生き残りのカギとなる海外、対中国では華潤集団と提携へ
 しかし国内市場の縮小傾向を踏まえれば生き残りのカギは海外にあり、とくに中国戦略を欠かすことはできない。2011年1月24日、キリンと中国の華潤集団とは、それぞれ提携を明らかにした。華潤集団は傘下に、1994年に南アフリカのSABの資本を受け入れて以来、急速な成長を続けて、2008年にはブランド別の販売量で世界1になった中国ビール最大手の華潤雪花を抱える。(日経2009年8月23日によると、2008年の中国のビールのシェアは華潤雪花17.8% 青島13.2% 燕京10.3% 金星4.5% 重慶4.3%。このうち燕京は北京で圧倒的シェア。華潤雪花は2006年に青島と中国ビール首位を交代した最大手)
 なお、キリンに比べ国際化で遅れをとったとされるアサヒは2010年10月に末に中国食品最大手の頂新集団(本部は台湾台北)に伊藤忠商事とともに出資。2009年の青島ビールへの出資に続き、現地の有力企業と出資・提携することで、販路を拡大し・生産を効率化する戦略では中国市場で先行している。
 2011年1月24日、キリンと中国の華潤集団とは、それぞれ提携を明らかにした。華潤集団は傘下に、1994年に南アフリカのSABの資本を受け入れて以来、急速な成長を続け、2008年にはブランド別の販売量で世界1になった中国ビール最大手の華潤雪花を抱える(華潤は買収を通じて拡大したメーカーで上海でサントリーとシェアを争う)。提携によりキリンは華潤の営業網(約3000店のスーパーを展開)を使って販売を伸ばし、華潤はキリンの工場で華潤ビールの増産を図るとのこと。また提携には清涼飲料についての提携も含むとのこと。

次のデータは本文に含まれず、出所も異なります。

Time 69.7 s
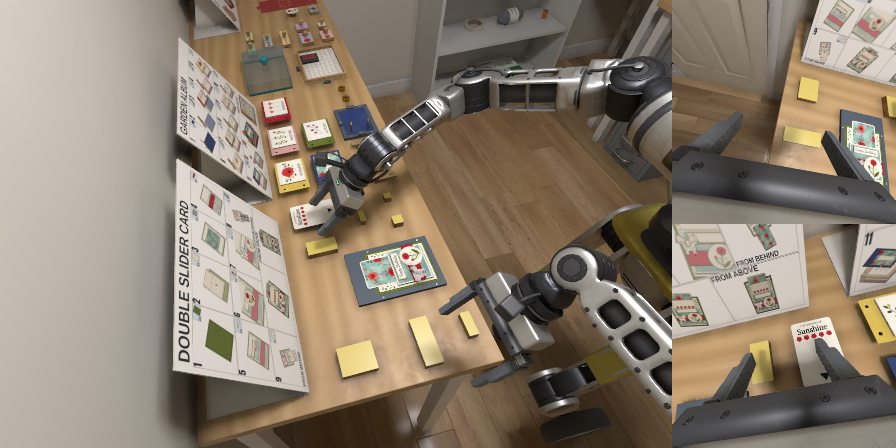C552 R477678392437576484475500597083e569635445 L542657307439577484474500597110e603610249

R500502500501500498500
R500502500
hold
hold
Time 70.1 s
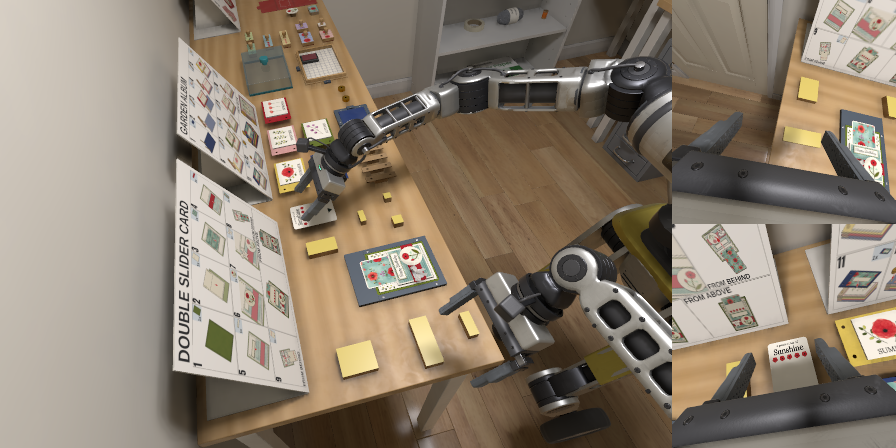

 背景には中国市場で自前主義にこだわったことで、ペプシコとの提携で中国全土で事業展開するサントリーに遅れをとった反省があるとも。

内外で提携買収を競うキリンとアサヒ
アサヒは中国事業では1994年に杭州ビールに出資。しかし中国事業は長く赤字で、かつキリンあるいはサントリーに比べても国際化に遅れたとされる。2000年代に入りその姿勢を転換。とくに2009年4月に中国2位の青島ビールに20%出資。これにより工場と販路の活用が実現。赤字だった、中国でのビール事業をようやく軌道に乗せたとされる。キリンの華潤との提携はこのアサヒの経験から、中国市場攻略には、中国の有力企業と提携することが重要であることを学んだことの結果との指摘がある。

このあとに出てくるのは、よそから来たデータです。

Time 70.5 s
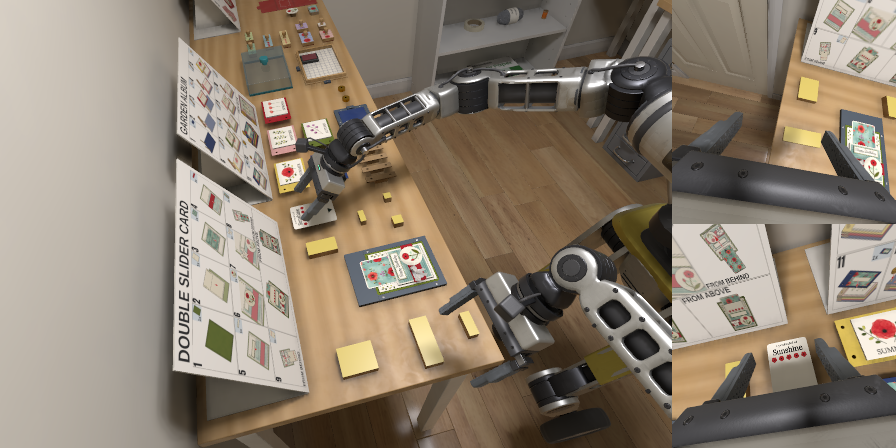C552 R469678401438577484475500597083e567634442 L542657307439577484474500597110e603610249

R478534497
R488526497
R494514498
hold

 アサヒは中国食品最大手の頂新グループ(集団)(本部は台湾台北 2009年に伊藤忠が20%出資)と2004年に合弁事業「康師傳(カンシーフ)食品」を設立、清涼飲料事業を進めていたが、2010年10月末に中国食品最大手の頂新グループと全面的な事業提携に踏み切っている(出資額5億2000万ドル438億円 6.54%取得)。これは頂新、伊藤忠、アサヒ3社提携といえ、中国事業で先手を打った形。キリンによる華潤との提携は、まさにこのアサヒに対する、キリンの答えといえる。
 韓国では清涼飲料事業で首位のロッテ(シェア50%近い ロッテとは2004年にビール販売の合弁設立 2005年より販売開始)と提携(子会社の韓国3位ヘテ飲料を売却の方針 ヘテには2000年20%出資 2004年連結子会社化)。キリンが強いオーストラリアでも、2008年4月に飲料2位のシュウエップス・オーストラリアを買収したことに続き、2010年11月に飲料3位のP&Nを買収(なお結果としてP&Nの一部事業を翌年買収)。オーストラリアの清涼飲料業界で、かつてキリンが買収しようとした首位のコカコーラ・アマテイル(CCA)に迫る2位グループを形成しようとしている。
 キリンとアサヒが、中国そしてオーストラリアで、それぞれ事業を拡大して互いに競っていることは興味深い。アサヒによる近年の活発な買収提携戦略は、海外売上高比率が低く(2010年前期6月期 アサヒ5% キリン25%)国際化に遅れをとった危機感と、攻勢に出れる財務内容の良さ(自己資本比率 アサヒ42% キリン36%)とが背景になっている。

キリンの投資の中心としてのオーストラリア
 キリンの投資額では海外投資額が国内投資額より巨額。なかでも近年、投資額が大きいのはオーストラリア向けである。
 2007年11月にキリンは、豪州乳業最大手ナショナルフーズNational Foods(乳製品 果汁飲料など)を傘下に収めた(買収金額2940億円)。
 2008年8月下旬にオーストラリア乳業2位のデアリーファーマーズ買収で合意した。買収額は8.84億オーストラリアドル(買収金額840億円)。独占禁止法に抵触しないようにデアリー社の事業の一部を売却する見通しだが、オーストラリアでの乳製品のシェアでキリンはトップに立った。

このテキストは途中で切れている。